Le style de Conrad, ténébreux et lumineux en même temps, est tout en élégance et en raffinement. Voyez la façon dont il ancre son décor : "L'estuaire de la Tamise s'étendait devant nous comme le début d'un cours d'eau sans fin. Au large, la mer et le ciel se confondaient absolument et, dans cet espace lumineux, les voiles brunies des barges poussées vers l'amont par la marée semblaient suspendues, rouges bouquets de toile aux pointes aiguës ou luisaient les livardes vernies." La première personne du singulier sert de narration et laissera la place à un deuxième narrateur. Et malgré la relative brièveté du bouquin (un peu plus de 150 pages), les descriptions abondent, foisonnent et enrichissent une histoire qui n'est aucunement simpliste. Les personnages secondaires du début s'effaceront complètement par la suite, à part l'un d'eux, qui lui, deviendra le personnage principal. Il y a le Juriste qui est le plus vieux, le Comptable, l'Administrateur, le narrateur, et Marlow qui est celui qui prendra la parole et deviendra d'un coup le personnage central du roman. Plus tard, le quête de Marlow l'amènera à nous parler du mystérieux M. Kurtz qui agira comme symbole et ainsi, sera l'objet de la quête ultime de Marlow. Lorsque Marlow commencera à raconter son histoire, ce sont les ténèbres qui laisseront leur place à d'autres cieux encore plus ténébreux. Pour la deuxième moitié du roman, Marlow rencontrera finalement M. Kurtz : "Il s'écoula exactement deux mois entre le jour où nous quittâmes la crique et celui où nous abordâmes au comptoir de Kurtz." Et cette rencontre bouleversera Marlow comme tous ceux qui rencontrent Kurtz. Conrad n'hésite pas à incorporer au récit des connaissances historiques, de la connaissance scientifique mais dans une moindre mesure que Melville dans son "Moby Dick". Aussi, Joseph Conrad décrit souvent le même décor mais en évitant toutes répétitions. Il n'est peut-être pas aussi allergique que Flaubert aux répétitions, mais il parvient à trouver le mot juste et rendre ses descriptions mystérieuses et intéressantes alors qu'un autre écrivain nous aurait ennuyés avec la même scène.
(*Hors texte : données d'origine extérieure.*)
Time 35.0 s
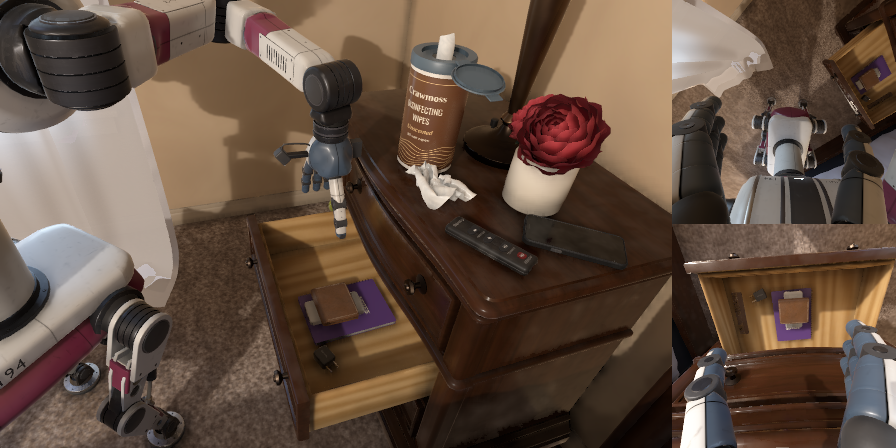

Comme je le disais plus haut, la lumière ne cesse de côtoyer les ténèbres et cela pourrait constituer les fondements de ce roman : "La lumière est sortie de ce fleuve depuis...les chevaliers, dites-vous ? Oui, mais c'est comme un incendie qui embrase la plaine, comme un éclair dans les nuages. Notre vie, c'est le tremblotement de lumière. Puisse-t-il durer aussi longtemps que continue à tourner cette vieille terre ! Mais les ténèbres étaient là hier." L'auteur ne cesse d'illustrer les ténèbres et la lumière de toutes sortes de manières. Pour les ténèbres, il emploie le procédé à toutes les sauces : "C'étaient des hommes capables d'affronter les ténèbres" (p.28) "[...] comme il convient d'ailleurs quand on s'empoigne avec les ténèbres." (p.29) "C'était devenu un lieu de ténèbres." (p.32) "[...] Les gardiennes de la porte des Ténèbres [...]" (p.38) "[...] où semblaient s'agiter faiblement des choses ténébreuses." (p.49) et ainsi de suite...et pour la lumière nous avons : "Un peu comme un émissaire de lumière" (p.42) et "[...] je sus que sous le soleil aveuglant de cette terre [...]" (p.51). Donc, la fréquence est moindre pour les descriptions "lumineuses", et cela nous conduit à penser, comme le titre de l'ouvrage en fait foi, et d'un point de vue allégorique, que les ténèbres l'emporteront toujours sur le lumineux.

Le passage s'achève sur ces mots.